Q: What motivated you to check microbes in extreme environments and what are the challenges in studying them?
A: Extreme environments are great places to search for interesting biology. Growing up, I desired to be an astronaut, and the closest thing to astrobiology is the study of utmost environments on Earth. And the one thing that lives in these extreme environments are microbes. During a sampling expedition I took part in off the coast of Mexico, we discovered a colourful mat of microbes about two kilometers underwater that thrived since the bacteria breathed sulfur as a substitute of oxygen—but not one of the microbes I hoped to check would grow within the lab.
The biggest challenge in studying microbes is that the majority of them can’t be cultured, meaning the one solution to study their biology is thru a technique called metagenomics. My most up-to-date work is genomic language modeling. We hope to develop a computational system that can allow us to check the organism “in silico” as much as possible, simply using sequence data. A genomic language model is technically a big language model, except that unlike human language, language is DNA. It is trained in an identical way, only in biological language and never English or French. If our goal is to learn the language of biology, we should always exploit the variety of microbial genomes. Although we have now quite a lot of data and more samples have gotten available, we have now only just scratched the surface of microbial diversity.
Q: How can studying microbes in silico using genomic language modeling improve our understanding of the microbial genome, given how diverse microbes are and the way little we learn about them?

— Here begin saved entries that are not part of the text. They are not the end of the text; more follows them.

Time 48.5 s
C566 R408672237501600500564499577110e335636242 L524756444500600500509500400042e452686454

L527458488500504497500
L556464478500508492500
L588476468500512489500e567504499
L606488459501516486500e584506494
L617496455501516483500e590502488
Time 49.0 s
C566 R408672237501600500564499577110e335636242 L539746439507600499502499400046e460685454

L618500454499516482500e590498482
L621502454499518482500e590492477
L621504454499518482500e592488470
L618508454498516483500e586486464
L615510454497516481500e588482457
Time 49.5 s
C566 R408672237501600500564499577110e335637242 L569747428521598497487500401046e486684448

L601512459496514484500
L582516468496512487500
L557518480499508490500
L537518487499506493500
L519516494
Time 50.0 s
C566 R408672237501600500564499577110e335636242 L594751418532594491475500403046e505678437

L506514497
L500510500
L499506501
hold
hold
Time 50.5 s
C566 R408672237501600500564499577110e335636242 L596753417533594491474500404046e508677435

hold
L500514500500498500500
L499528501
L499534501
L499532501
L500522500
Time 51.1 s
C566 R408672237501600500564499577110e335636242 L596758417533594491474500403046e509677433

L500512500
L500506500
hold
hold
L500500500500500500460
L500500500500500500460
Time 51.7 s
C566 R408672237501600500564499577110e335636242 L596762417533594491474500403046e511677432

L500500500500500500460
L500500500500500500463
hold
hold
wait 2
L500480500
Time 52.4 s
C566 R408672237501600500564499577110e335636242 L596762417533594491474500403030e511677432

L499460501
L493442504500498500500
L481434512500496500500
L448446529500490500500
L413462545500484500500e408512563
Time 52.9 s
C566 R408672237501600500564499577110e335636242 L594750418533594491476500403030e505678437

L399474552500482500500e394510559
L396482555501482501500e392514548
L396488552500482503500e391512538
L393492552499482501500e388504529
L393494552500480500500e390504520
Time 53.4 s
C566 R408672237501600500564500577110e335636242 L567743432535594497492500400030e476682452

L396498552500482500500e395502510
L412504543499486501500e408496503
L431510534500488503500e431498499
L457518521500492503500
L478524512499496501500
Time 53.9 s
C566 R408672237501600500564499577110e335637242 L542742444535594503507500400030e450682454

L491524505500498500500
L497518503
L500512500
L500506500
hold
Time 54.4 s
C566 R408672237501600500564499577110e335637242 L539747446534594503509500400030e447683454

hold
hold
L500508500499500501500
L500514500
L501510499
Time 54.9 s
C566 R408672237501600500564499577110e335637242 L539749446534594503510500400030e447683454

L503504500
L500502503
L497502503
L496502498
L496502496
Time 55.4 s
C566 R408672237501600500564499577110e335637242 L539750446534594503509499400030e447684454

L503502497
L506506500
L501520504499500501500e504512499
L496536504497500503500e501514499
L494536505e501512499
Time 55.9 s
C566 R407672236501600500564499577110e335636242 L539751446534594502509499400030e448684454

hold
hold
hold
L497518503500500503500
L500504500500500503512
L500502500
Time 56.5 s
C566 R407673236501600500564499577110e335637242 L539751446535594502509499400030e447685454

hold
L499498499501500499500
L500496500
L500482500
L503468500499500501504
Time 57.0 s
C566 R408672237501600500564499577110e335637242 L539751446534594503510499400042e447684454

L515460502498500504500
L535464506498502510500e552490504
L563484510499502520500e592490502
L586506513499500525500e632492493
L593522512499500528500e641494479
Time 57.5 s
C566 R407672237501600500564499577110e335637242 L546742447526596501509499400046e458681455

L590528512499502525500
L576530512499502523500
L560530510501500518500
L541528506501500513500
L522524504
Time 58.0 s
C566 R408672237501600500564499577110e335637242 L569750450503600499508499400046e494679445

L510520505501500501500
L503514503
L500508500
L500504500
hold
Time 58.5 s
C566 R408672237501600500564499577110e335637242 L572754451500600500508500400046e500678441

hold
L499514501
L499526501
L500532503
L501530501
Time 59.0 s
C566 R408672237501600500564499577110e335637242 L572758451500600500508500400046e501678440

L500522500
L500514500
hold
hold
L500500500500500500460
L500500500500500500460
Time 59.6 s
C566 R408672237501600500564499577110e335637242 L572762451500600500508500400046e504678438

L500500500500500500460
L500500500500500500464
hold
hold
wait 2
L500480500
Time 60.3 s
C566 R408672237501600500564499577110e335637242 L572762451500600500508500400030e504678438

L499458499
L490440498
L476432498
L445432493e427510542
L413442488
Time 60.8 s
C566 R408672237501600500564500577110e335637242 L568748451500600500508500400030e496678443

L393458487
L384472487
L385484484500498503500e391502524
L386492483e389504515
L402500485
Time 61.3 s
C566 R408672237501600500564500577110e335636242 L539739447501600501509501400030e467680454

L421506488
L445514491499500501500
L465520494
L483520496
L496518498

A: A genome consists of many tens of millions of letters. It's unattainable for a human to take a look at this and make sense of it. However, we will program a machine to segment data into useful pieces. This is how bioinformatics works with a single genome. But whenever you have a look at a gram of soil, which may contain hundreds of unique genomes, that's just an excessive amount of data to work with – it takes a human and a pc together to cope with that data.
During my doctoral and master's studies, we were just discovering latest genomes and latest lineages that were so different from anything that had been characterised or grown within the laboratory. These were things we simply called “microbial dark matter.” When there are quite a lot of uncharacterized things, machine learning might be really useful because we're just searching for patterns – but that's not the tip goal. We hope to map these patterns to evolutionary relationships between every genome, every microbe, and each instance of life.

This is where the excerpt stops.